Member of the North Dakota House of Representatives from the 44th district
- In office 1998 - 2016 Serving with Don Clark, Joshua Boschee

Personal details
- Born: May 6, 1964 (age 62) Fargo, North Dakota, U.S.
- Party: North Dakota Republican Party
- Spouse: Jennifer
- Alma mater: North Dakota State University Bachelors-Communications University of Mary Masters-Management
- Profession: Government relations

= Blair Thoreson =

American politician

Blair Thoreson (born May 6, 1964) is an American former politician. He served as a North Dakota Republican Party member of the North Dakota House of Representatives, representing the 44th Legislative District in Fargo from 1998 to 2016.

==Biography==

===Early life and education===
Blair Thoreson was born in Fargo, North Dakota. He received a bachelor's degree in communications from the North Dakota State University and a master's degree in management from the University of Mary.

===Career===
Thoreson spent 14 years employed in the telecommunications sector.

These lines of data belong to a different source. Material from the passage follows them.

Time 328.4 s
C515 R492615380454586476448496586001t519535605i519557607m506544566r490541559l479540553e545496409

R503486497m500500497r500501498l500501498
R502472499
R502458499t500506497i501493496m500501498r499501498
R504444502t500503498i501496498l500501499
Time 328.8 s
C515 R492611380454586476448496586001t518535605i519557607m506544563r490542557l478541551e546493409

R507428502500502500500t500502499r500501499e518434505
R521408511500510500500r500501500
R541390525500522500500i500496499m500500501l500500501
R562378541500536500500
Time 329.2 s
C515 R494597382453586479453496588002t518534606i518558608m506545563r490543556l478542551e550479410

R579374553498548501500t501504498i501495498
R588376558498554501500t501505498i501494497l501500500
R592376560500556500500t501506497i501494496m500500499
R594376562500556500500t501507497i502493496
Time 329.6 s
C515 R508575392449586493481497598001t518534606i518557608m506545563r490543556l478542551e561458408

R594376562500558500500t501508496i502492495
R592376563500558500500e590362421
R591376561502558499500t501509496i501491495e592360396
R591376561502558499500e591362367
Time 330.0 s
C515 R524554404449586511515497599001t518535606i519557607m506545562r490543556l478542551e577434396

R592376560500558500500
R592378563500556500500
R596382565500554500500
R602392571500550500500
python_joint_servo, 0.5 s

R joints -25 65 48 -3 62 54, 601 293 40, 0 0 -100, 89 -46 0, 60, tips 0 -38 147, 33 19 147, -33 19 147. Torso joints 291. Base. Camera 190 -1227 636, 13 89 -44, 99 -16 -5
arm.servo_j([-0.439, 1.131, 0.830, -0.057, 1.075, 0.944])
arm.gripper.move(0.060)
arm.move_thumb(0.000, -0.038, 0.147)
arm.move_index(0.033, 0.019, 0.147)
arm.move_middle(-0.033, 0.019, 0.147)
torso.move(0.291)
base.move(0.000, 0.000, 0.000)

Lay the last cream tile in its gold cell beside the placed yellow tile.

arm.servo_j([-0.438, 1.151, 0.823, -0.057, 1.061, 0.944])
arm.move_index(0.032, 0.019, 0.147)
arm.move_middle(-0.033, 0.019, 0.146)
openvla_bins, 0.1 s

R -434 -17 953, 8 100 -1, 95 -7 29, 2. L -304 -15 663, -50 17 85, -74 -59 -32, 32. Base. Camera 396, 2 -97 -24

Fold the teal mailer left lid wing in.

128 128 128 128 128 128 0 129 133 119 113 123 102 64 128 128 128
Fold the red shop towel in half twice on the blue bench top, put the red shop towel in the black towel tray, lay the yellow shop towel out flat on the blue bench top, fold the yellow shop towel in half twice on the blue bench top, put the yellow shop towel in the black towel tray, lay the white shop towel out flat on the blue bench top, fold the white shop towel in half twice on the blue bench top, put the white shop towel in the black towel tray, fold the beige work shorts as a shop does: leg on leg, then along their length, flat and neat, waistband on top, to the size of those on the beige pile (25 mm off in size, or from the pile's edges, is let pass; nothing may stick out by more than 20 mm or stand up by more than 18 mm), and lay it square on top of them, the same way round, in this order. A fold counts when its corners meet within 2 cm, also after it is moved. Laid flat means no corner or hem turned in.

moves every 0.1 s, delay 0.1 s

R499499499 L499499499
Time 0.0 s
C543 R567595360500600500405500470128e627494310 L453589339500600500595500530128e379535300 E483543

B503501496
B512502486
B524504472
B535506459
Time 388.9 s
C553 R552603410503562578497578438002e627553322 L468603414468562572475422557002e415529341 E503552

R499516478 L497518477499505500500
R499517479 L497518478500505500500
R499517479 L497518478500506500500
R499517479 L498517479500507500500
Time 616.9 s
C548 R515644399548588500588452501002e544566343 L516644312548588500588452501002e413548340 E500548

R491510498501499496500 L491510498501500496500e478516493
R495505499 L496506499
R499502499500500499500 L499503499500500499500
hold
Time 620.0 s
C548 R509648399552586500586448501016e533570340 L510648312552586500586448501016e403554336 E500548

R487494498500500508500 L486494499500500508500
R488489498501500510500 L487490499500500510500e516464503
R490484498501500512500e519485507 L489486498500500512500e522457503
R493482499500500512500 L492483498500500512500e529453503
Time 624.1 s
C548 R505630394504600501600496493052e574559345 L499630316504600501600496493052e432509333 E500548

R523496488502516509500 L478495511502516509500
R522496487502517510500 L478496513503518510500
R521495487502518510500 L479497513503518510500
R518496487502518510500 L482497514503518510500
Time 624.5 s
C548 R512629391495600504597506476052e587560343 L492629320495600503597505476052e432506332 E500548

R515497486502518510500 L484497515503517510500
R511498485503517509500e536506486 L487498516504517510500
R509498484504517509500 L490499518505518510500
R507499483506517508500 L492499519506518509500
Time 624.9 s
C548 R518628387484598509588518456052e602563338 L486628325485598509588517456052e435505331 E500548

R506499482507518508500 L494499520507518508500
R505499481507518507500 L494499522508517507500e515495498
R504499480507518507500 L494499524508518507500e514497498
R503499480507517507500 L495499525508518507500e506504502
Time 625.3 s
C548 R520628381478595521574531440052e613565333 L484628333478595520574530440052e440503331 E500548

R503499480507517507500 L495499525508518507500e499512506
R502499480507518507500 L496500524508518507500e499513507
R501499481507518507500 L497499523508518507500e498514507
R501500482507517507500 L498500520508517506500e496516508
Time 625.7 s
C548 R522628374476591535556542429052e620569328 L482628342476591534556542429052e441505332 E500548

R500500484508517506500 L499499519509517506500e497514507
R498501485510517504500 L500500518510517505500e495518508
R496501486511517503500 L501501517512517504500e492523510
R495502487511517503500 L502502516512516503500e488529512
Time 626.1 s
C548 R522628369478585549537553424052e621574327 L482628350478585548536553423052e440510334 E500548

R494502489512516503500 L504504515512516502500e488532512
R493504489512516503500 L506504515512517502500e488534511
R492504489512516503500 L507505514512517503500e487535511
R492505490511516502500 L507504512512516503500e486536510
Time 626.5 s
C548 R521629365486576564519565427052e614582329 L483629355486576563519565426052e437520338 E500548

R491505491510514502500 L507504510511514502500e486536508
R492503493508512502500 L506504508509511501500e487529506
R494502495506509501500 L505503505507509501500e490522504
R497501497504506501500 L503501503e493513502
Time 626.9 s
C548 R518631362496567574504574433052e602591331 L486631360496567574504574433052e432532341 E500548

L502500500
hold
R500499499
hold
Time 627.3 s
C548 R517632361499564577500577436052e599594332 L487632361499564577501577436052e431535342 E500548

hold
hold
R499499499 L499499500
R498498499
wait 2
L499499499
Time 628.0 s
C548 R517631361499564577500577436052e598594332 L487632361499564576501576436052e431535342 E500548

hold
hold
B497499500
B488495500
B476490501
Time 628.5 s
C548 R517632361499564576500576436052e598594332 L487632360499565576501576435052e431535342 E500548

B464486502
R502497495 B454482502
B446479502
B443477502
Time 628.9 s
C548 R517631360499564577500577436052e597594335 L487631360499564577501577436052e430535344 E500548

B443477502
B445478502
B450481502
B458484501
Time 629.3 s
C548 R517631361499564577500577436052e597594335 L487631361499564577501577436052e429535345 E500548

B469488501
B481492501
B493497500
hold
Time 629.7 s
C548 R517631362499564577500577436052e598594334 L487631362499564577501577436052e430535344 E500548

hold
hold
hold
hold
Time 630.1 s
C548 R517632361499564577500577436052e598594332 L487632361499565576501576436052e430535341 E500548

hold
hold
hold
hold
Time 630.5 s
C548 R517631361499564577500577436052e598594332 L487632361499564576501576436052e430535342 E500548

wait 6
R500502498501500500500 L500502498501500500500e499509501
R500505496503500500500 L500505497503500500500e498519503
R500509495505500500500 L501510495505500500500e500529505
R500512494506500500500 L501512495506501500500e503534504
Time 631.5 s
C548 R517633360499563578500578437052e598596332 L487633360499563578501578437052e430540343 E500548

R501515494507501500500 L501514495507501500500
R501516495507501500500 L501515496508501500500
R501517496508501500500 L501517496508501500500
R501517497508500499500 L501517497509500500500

From 1998 to 2016 he served as a Republican state representative for North Dakota, representing the 44th Legislative District in Fargo He served as chairman of the House Appropriations - Government Operations committee. Additionally, he served on the Administrative Rules, Budget Section, and Information Technology committees.

Thoreson is employed in government relations and regulatory affairs with Primacy Strategy Group, based in St. Paul, Minnesota with offices in Bismarck, North Dakota and Washington, DC.

===Personal life===
Thoreson is married to Jennifer Thoreson, and they have two children. They reside in Fargo, where they attend the First Lutheran Church.